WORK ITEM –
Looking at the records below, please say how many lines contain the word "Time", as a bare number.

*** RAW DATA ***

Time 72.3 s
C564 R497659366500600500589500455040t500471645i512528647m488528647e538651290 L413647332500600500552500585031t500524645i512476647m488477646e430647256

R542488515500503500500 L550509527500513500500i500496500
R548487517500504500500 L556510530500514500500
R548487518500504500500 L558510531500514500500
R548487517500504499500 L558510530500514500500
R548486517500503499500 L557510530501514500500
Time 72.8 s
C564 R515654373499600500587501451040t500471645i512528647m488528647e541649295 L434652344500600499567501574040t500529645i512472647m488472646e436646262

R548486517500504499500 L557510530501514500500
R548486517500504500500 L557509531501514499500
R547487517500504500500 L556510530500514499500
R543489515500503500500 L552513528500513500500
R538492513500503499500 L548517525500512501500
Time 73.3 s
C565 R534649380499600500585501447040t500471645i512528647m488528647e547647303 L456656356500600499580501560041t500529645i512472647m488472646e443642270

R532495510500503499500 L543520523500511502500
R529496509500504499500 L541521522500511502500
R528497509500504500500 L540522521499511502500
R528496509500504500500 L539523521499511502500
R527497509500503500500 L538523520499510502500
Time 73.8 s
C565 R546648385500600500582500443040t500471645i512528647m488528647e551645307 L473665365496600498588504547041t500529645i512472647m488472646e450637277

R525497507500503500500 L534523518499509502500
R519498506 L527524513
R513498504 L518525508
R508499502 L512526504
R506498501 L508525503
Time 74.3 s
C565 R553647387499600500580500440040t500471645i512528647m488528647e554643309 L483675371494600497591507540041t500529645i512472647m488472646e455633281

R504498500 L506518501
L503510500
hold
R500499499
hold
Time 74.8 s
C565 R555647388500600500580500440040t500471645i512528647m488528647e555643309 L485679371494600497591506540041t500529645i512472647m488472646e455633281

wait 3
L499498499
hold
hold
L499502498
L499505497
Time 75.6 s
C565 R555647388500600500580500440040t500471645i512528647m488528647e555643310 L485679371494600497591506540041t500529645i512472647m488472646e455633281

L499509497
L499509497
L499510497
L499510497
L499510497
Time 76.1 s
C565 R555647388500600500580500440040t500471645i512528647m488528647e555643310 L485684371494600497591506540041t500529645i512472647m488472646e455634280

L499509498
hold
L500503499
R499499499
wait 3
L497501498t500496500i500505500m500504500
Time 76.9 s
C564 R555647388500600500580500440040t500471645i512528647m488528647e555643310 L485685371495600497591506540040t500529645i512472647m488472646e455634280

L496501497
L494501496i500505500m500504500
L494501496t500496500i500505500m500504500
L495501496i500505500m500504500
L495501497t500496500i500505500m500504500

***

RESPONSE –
9